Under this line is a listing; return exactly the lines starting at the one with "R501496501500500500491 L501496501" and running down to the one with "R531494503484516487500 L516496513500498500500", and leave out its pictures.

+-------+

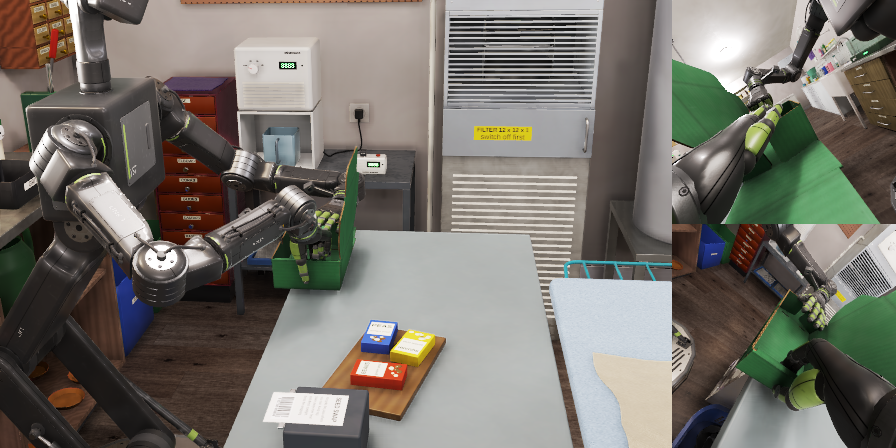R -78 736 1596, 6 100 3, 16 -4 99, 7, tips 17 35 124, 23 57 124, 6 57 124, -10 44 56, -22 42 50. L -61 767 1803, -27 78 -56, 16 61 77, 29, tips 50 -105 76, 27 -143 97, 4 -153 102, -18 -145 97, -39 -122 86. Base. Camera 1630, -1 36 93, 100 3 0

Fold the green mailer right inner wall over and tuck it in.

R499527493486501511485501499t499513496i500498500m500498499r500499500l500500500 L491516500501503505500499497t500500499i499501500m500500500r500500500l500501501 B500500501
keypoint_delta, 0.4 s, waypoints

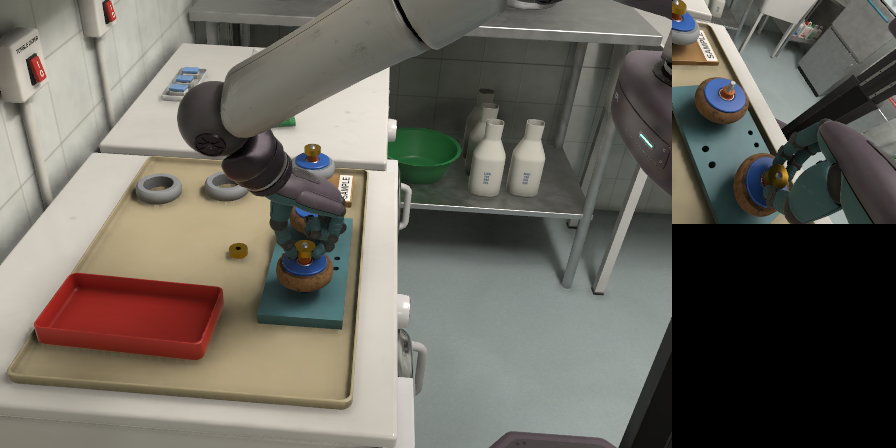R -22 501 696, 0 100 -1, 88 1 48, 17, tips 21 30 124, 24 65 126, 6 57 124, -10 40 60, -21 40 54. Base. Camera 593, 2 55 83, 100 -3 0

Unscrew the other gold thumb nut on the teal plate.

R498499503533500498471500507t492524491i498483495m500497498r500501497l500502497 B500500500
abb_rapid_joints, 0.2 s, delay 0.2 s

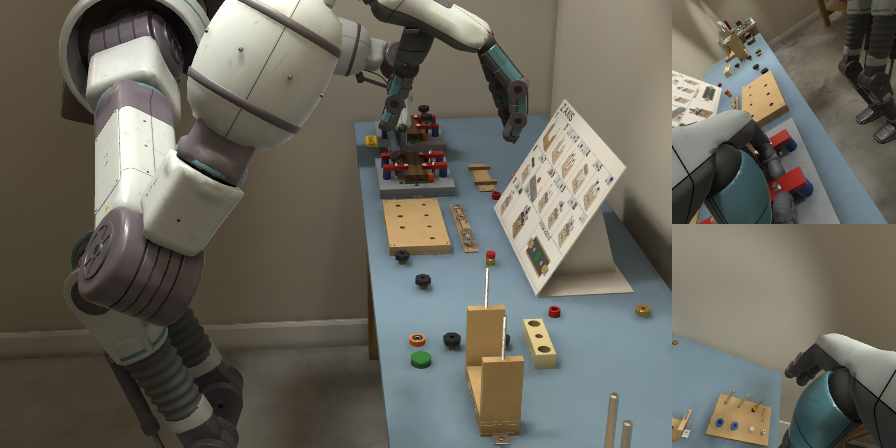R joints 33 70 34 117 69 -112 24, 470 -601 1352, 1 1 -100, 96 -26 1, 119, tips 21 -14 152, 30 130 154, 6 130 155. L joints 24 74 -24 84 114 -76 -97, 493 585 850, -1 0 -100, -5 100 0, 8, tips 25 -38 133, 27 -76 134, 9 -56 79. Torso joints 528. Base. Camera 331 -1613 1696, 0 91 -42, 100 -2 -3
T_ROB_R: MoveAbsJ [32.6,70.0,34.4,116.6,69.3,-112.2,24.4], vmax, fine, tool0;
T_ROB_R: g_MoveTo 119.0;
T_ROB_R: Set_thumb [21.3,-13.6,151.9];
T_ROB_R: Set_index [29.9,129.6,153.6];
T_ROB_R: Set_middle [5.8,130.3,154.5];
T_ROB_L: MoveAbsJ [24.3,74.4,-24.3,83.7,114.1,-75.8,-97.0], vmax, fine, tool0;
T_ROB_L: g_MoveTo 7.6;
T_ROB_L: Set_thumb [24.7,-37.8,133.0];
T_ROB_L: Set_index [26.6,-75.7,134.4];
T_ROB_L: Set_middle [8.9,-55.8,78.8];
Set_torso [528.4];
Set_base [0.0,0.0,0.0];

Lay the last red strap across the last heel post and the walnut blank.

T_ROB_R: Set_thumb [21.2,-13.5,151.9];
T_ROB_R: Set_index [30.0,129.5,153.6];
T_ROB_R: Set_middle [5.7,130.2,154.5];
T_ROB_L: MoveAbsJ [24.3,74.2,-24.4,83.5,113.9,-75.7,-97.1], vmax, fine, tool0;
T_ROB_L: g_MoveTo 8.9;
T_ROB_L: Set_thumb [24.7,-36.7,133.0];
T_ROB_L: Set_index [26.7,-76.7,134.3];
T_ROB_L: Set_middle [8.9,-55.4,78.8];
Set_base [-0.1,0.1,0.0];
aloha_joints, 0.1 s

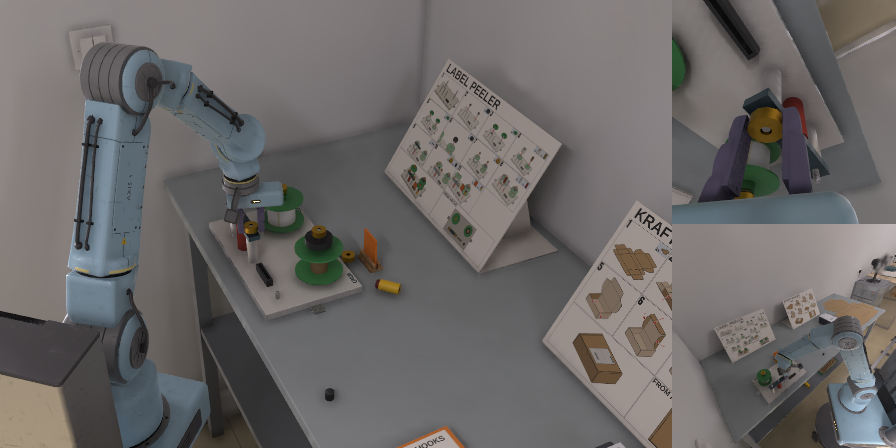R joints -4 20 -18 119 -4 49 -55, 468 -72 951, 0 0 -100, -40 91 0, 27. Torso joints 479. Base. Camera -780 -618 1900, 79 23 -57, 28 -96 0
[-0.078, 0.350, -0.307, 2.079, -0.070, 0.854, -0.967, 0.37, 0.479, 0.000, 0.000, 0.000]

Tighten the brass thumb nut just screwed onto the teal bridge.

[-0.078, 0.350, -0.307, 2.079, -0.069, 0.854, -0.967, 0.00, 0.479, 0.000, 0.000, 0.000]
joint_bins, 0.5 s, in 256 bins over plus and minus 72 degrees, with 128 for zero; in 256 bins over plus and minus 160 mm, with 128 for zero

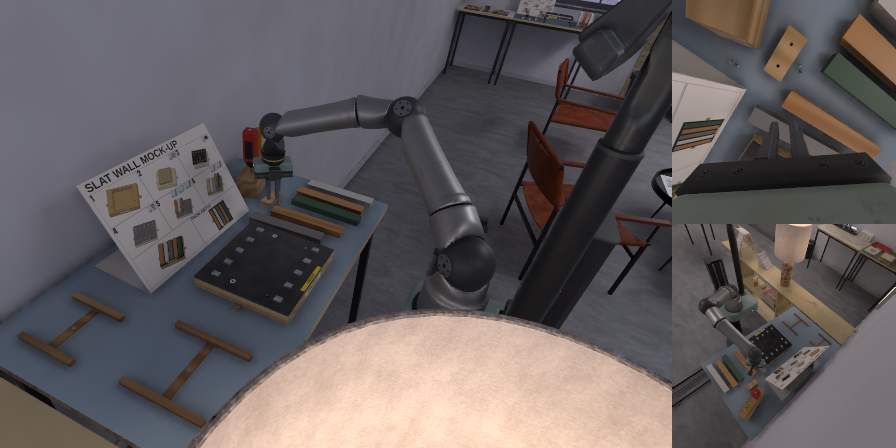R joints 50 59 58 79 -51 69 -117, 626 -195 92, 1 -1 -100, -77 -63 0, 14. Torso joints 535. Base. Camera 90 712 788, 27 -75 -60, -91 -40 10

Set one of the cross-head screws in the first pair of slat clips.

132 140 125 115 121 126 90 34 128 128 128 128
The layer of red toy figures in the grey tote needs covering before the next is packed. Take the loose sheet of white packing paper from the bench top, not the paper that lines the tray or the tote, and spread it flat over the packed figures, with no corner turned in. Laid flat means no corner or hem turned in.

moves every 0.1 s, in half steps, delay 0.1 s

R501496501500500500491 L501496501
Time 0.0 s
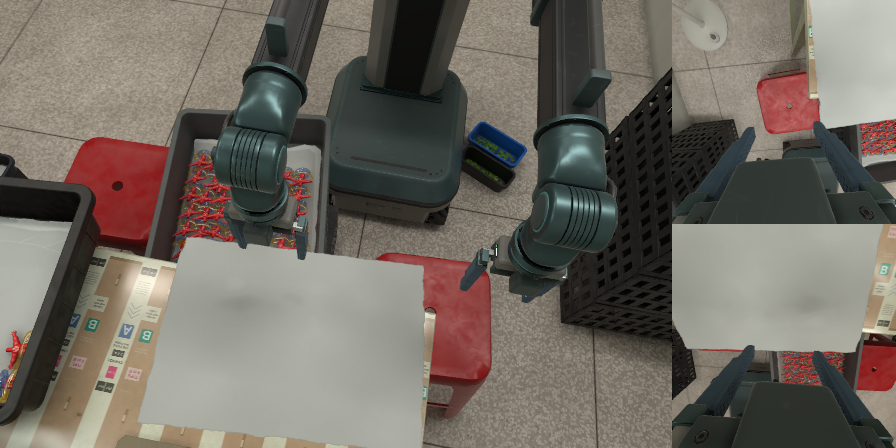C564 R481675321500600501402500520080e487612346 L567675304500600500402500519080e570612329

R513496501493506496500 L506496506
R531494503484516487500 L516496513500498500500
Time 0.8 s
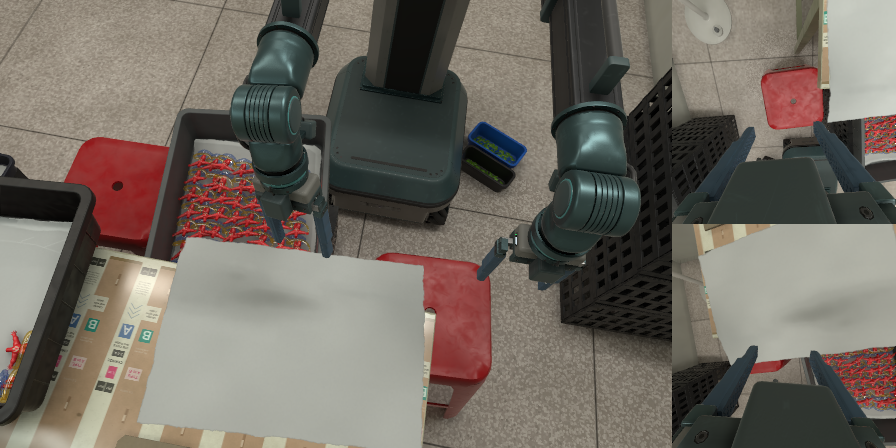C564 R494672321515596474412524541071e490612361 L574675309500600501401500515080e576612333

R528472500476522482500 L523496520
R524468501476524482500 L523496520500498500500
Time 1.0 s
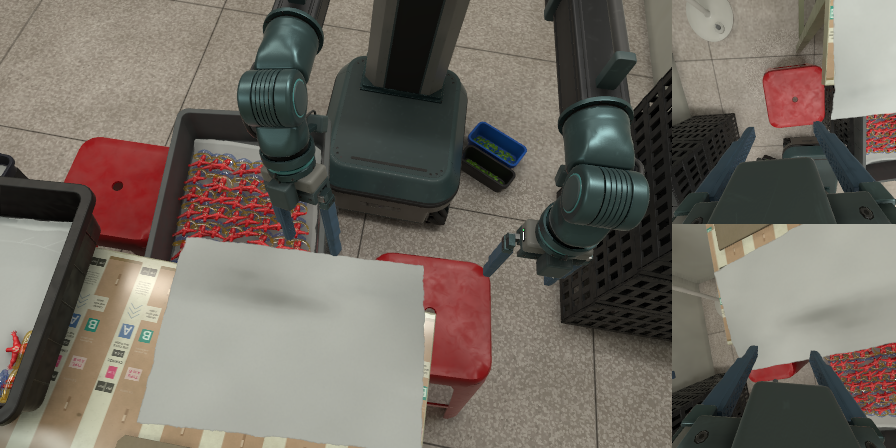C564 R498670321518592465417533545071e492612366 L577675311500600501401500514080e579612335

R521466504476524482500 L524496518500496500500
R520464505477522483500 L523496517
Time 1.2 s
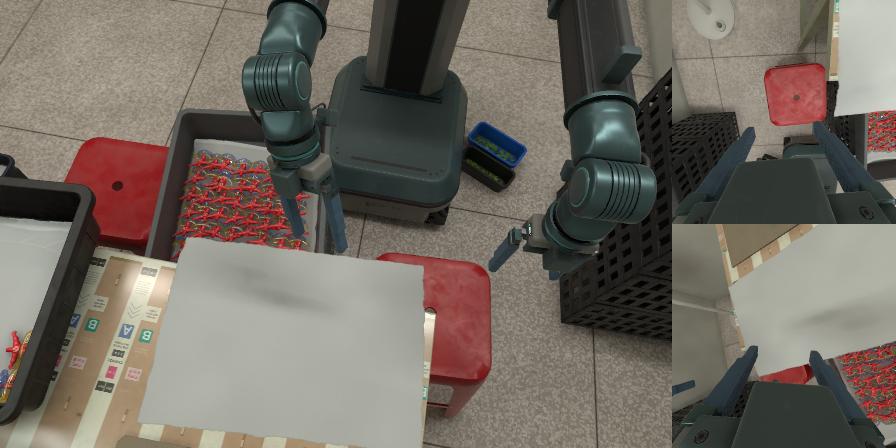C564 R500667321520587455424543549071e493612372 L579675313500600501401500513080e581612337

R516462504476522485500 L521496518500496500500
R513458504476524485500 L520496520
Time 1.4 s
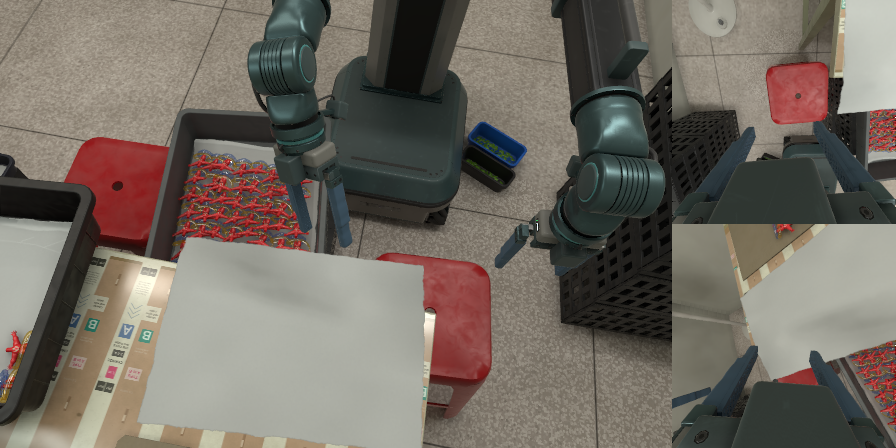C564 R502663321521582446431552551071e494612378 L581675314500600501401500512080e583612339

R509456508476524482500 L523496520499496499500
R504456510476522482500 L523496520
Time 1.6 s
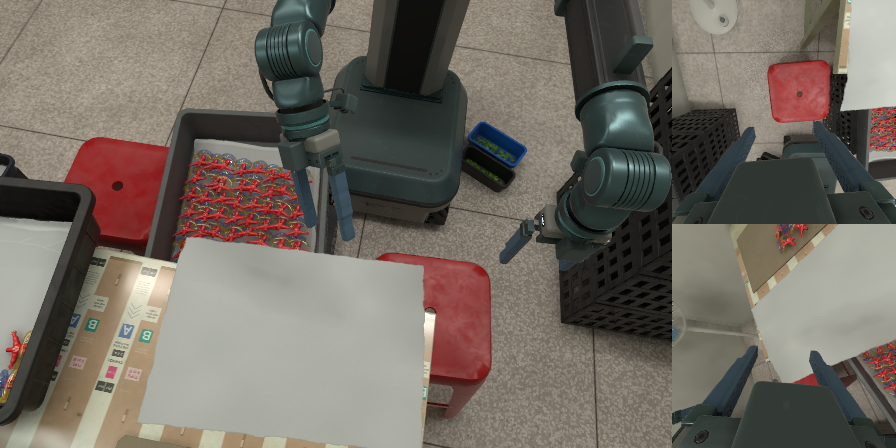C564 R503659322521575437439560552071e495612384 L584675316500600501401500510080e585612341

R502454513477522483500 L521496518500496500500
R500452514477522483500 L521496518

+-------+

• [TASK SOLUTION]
R501496501500500500491 L501496501
Time 0.0 s
C564 R481675321500600501402500520080e487612346 L567675304500600500402500519080e570612329

R513496501493506496500 L506496506
R531494503484516487500 L516496513500498500500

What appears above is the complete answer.